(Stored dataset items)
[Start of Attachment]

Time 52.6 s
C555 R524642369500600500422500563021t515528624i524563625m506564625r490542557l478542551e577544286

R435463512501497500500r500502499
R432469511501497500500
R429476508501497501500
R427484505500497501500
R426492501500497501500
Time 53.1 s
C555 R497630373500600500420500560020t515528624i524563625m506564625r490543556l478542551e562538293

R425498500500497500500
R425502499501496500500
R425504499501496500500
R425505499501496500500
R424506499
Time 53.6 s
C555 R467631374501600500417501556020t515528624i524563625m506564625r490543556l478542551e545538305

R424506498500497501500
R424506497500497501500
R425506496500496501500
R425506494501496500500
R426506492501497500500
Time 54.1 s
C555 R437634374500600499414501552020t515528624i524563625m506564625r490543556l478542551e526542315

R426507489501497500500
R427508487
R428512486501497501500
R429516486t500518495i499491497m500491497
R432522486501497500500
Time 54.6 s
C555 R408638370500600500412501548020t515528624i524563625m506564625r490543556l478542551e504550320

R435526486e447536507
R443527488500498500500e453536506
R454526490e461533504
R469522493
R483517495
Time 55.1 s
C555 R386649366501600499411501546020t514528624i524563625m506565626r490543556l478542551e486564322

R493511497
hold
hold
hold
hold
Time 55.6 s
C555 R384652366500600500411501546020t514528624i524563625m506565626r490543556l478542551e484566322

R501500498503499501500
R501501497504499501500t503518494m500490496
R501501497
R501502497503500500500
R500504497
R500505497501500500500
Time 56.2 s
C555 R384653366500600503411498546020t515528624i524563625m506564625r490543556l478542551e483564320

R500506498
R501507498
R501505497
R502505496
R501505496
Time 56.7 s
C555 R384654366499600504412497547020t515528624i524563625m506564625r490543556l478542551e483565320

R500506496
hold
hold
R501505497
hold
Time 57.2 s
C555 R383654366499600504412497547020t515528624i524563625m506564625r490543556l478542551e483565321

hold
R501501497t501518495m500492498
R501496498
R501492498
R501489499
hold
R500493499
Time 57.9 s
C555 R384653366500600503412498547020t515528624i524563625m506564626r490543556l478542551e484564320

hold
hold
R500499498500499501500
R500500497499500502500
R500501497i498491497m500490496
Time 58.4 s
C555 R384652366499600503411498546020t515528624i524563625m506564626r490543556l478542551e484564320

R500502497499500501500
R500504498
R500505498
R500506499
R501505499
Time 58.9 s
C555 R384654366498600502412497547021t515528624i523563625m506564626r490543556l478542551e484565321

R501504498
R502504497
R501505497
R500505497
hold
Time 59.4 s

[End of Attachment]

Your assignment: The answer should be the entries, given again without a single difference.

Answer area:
Time 52.6 s
C555 R524642369500600500422500563021t515528624i524563625m506564625r490542557l478542551e577544286

R435463512501497500500r500502499
R432469511501497500500
R429476508501497501500
R427484505500497501500
R426492501500497501500
Time 53.1 s
C555 R497630373500600500420500560020t515528624i524563625m506564625r490543556l478542551e562538293

R425498500500497500500
R425502499501496500500
R425504499501496500500
R425505499501496500500
R424506499
Time 53.6 s
C555 R467631374501600500417501556020t515528624i524563625m506564625r490543556l478542551e545538305

R424506498500497501500
R424506497500497501500
R425506496500496501500
R425506494501496500500
R426506492501497500500
Time 54.1 s
C555 R437634374500600499414501552020t515528624i524563625m506564625r490543556l478542551e526542315

R426507489501497500500
R427508487
R428512486501497501500
R429516486t500518495i499491497m500491497
R432522486501497500500
Time 54.6 s
C555 R408638370500600500412501548020t515528624i524563625m506564625r490543556l478542551e504550320

R435526486e447536507
R443527488500498500500e453536506
R454526490e461533504
R469522493
R483517495
Time 55.1 s
C555 R386649366501600499411501546020t514528624i524563625m506565626r490543556l478542551e486564322

R493511497
hold
hold
hold
hold
Time 55.6 s
C555 R384652366500600500411501546020t514528624i524563625m506565626r490543556l478542551e484566322

R501500498503499501500
R501501497504499501500t503518494m500490496
R501501497
R501502497503500500500
R500504497
R500505497501500500500
Time 56.2 s
C555 R384653366500600503411498546020t515528624i524563625m506564625r490543556l478542551e483564320

R500506498
R501507498
R501505497
R502505496
R501505496
Time 56.7 s
C555 R384654366499600504412497547020t515528624i524563625m506564625r490543556l478542551e483565320

R500506496
hold
hold
R501505497
hold
Time 57.2 s
C555 R383654366499600504412497547020t515528624i524563625m506564625r490543556l478542551e483565321

hold
R501501497t501518495m500492498
R501496498
R501492498
R501489499
hold
R500493499
Time 57.9 s
C555 R384653366500600503412498547020t515528624i524563625m506564626r490543556l478542551e484564320

hold
hold
R500499498500499501500
R500500497499500502500
R500501497i498491497m500490496
Time 58.4 s
C555 R384652366499600503411498546020t515528624i524563625m506564626r490543556l478542551e484564320

R500502497499500501500
R500504498
R500505498
R500506499
R501505499
Time 58.9 s
C555 R384654366498600502412497547021t515528624i523563625m506564626r490543556l478542551e484565321

R501504498
R502504497
R501505497
R500505497
hold
Time 59.4 s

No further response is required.